You can get more advanced such as using a Kalman filter to attempt to narrow down the result even more.

It's really going to depend on how accurate your data is and how accurate you want your result(is a false positive going to kill anyone?).

Because you say it's suppose to be the same data you do have a starting point ans this should get you a unique r in the minimization problem above. You're going to have to assume that the sample rate is approximately constant though(or adapt the minimization problem).

Maybe the better way is to try to get the sampling rate/time points instead? (then the matter becomes almost trivial).


Assuming you can collect some data, you could calibrate for the sampling frequencies of both sensors.

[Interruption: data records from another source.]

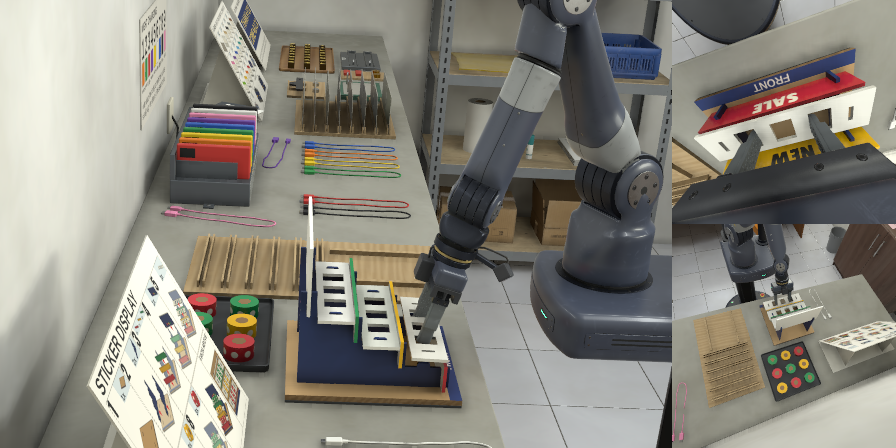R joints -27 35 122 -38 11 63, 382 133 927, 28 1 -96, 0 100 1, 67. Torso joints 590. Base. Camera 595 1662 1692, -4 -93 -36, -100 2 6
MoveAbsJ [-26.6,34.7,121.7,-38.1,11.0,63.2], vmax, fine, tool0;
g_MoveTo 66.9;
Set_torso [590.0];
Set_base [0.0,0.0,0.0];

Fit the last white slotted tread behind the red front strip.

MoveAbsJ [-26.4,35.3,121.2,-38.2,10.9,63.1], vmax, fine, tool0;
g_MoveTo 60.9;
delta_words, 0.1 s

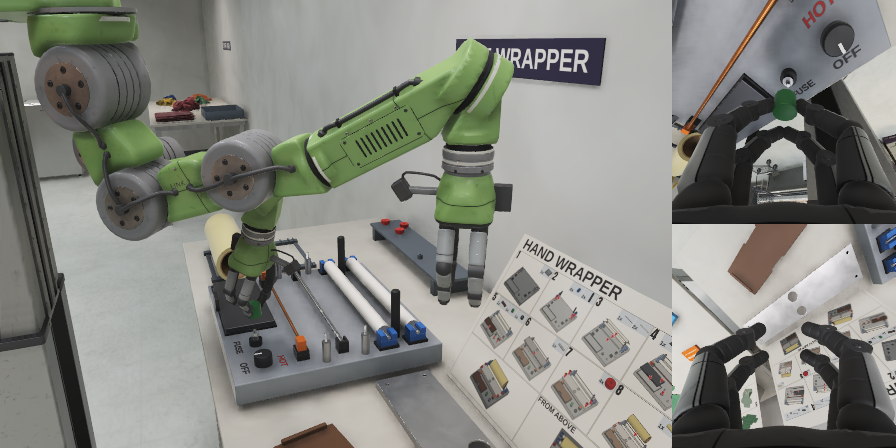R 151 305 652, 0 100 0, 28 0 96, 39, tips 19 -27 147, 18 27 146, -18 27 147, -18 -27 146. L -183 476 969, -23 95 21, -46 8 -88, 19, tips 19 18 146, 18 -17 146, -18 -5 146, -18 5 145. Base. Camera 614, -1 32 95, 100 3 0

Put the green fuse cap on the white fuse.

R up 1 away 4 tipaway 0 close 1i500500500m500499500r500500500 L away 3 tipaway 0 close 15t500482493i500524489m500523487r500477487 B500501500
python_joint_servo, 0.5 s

For two accelerometers, that could mean doing something strange like taping the phone to the inside wall of a bucket, then rolling it along the floor. If you look at the resulting data, you should have a correlated signal from both sensors. Taking FFT's of both sets of sensor data will allow you to see how the sampling rates can be matched. The offset in period could be accounted for by having a sudden acceleration event, like dropping the phone onto a pillow or folded blanket.

Once the sampling frequencies of the two sensors are calibrated, then you can interpolate between the two of them to have matched vectors. Unfortunately, this won't help if the sensors are initialized in arbitrary ways relative to each other. In a multitasking OS with independent peripherals, this approach might not be very fruitful for getting the offset between the two traces. But it should at least help you to know what the sampling rates of each sensor. If the signals are resampled to the same rate, then taking a convolution (as suggested above) should allow you to determine the offset in real-time from collected data.